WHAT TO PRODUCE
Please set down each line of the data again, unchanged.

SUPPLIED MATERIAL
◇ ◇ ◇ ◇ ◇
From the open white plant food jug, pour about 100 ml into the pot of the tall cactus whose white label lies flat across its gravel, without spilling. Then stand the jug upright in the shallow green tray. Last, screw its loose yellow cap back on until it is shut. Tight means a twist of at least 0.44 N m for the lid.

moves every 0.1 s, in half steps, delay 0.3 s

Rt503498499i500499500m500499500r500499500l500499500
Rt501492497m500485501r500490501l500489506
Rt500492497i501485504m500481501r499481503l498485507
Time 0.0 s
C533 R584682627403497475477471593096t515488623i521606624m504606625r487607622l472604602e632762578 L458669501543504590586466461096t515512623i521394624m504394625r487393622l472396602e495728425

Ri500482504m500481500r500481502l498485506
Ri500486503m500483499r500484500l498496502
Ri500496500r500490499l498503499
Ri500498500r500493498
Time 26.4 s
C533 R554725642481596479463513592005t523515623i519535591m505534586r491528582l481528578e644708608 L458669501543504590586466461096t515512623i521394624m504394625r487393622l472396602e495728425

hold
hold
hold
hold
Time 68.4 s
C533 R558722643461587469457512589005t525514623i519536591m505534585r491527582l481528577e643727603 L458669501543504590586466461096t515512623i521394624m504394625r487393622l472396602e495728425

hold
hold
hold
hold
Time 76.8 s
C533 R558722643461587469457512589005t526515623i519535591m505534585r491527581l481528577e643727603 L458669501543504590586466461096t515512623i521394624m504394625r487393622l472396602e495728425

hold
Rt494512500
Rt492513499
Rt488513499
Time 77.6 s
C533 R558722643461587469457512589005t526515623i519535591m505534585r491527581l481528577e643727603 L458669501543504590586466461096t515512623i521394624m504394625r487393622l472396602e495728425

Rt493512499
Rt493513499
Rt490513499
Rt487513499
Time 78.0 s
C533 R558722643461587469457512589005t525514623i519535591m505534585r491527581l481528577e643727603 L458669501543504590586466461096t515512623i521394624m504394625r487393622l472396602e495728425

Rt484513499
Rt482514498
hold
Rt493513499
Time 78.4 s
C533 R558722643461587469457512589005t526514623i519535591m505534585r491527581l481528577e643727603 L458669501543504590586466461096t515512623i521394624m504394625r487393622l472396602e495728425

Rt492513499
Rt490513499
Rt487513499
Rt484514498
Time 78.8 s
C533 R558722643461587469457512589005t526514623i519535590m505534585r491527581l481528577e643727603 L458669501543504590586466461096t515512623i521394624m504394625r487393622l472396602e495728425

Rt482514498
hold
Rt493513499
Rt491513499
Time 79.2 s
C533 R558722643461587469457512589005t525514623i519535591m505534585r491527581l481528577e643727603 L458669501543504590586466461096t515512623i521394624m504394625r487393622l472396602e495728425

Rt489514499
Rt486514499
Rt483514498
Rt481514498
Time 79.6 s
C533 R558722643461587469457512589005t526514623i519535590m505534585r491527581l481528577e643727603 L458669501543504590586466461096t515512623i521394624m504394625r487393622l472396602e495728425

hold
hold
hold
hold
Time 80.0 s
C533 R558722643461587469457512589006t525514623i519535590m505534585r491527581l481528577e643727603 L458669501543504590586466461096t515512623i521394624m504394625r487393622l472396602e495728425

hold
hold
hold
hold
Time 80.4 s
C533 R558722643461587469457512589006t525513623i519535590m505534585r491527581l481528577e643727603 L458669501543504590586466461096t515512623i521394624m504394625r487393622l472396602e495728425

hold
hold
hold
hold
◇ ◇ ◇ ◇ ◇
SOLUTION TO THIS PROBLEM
From the open white plant food jug, pour about 100 ml into the pot of the tall cactus whose white label lies flat across its gravel, without spilling. Then stand the jug upright in the shallow green tray. Last, screw its loose yellow cap back on until it is shut. Tight means a twist of at least 0.44 N m for the lid.

moves every 0.1 s, in half steps, delay 0.3 s

Rt503498499i500499500m500499500r500499500l500499500
Rt501492497m500485501r500490501l500489506
Rt500492497i501485504m500481501r499481503l498485507
Time 0.0 s
C533 R584682627403497475477471593096t515488623i521606624m504606625r487607622l472604602e632762578 L458669501543504590586466461096t515512623i521394624m504394625r487393622l472396602e495728425

Ri500482504m500481500r500481502l498485506
Ri500486503m500483499r500484500l498496502
Ri500496500r500490499l498503499
Ri500498500r500493498
Time 26.4 s
C533 R554725642481596479463513592005t523515623i519535591m505534586r491528582l481528578e644708608 L458669501543504590586466461096t515512623i521394624m504394625r487393622l472396602e495728425

hold
hold
hold
hold
Time 68.4 s
C533 R558722643461587469457512589005t525514623i519536591m505534585r491527582l481528577e643727603 L458669501543504590586466461096t515512623i521394624m504394625r487393622l472396602e495728425

hold
hold
hold
hold
Time 76.8 s
C533 R558722643461587469457512589005t526515623i519535591m505534585r491527581l481528577e643727603 L458669501543504590586466461096t515512623i521394624m504394625r487393622l472396602e495728425

hold
Rt494512500
Rt492513499
Rt488513499
Time 77.6 s
C533 R558722643461587469457512589005t526515623i519535591m505534585r491527581l481528577e643727603 L458669501543504590586466461096t515512623i521394624m504394625r487393622l472396602e495728425

Rt493512499
Rt493513499
Rt490513499
Rt487513499
Time 78.0 s
C533 R558722643461587469457512589005t525514623i519535591m505534585r491527581l481528577e643727603 L458669501543504590586466461096t515512623i521394624m504394625r487393622l472396602e495728425

Rt484513499
Rt482514498
hold
Rt493513499
Time 78.4 s
C533 R558722643461587469457512589005t526514623i519535591m505534585r491527581l481528577e643727603 L458669501543504590586466461096t515512623i521394624m504394625r487393622l472396602e495728425

Rt492513499
Rt490513499
Rt487513499
Rt484514498
Time 78.8 s
C533 R558722643461587469457512589005t526514623i519535590m505534585r491527581l481528577e643727603 L458669501543504590586466461096t515512623i521394624m504394625r487393622l472396602e495728425

Rt482514498
hold
Rt493513499
Rt491513499
Time 79.2 s
C533 R558722643461587469457512589005t525514623i519535591m505534585r491527581l481528577e643727603 L458669501543504590586466461096t515512623i521394624m504394625r487393622l472396602e495728425

Rt489514499
Rt486514499
Rt483514498
Rt481514498
Time 79.6 s
C533 R558722643461587469457512589005t526514623i519535590m505534585r491527581l481528577e643727603 L458669501543504590586466461096t515512623i521394624m504394625r487393622l472396602e495728425

hold
hold
hold
hold
Time 80.0 s
C533 R558722643461587469457512589006t525514623i519535590m505534585r491527581l481528577e643727603 L458669501543504590586466461096t515512623i521394624m504394625r487393622l472396602e495728425

hold
hold
hold
hold
Time 80.4 s
C533 R558722643461587469457512589006t525513623i519535590m505534585r491527581l481528577e643727603 L458669501543504590586466461096t515512623i521394624m504394625r487393622l472396602e495728425

hold
hold
hold
hold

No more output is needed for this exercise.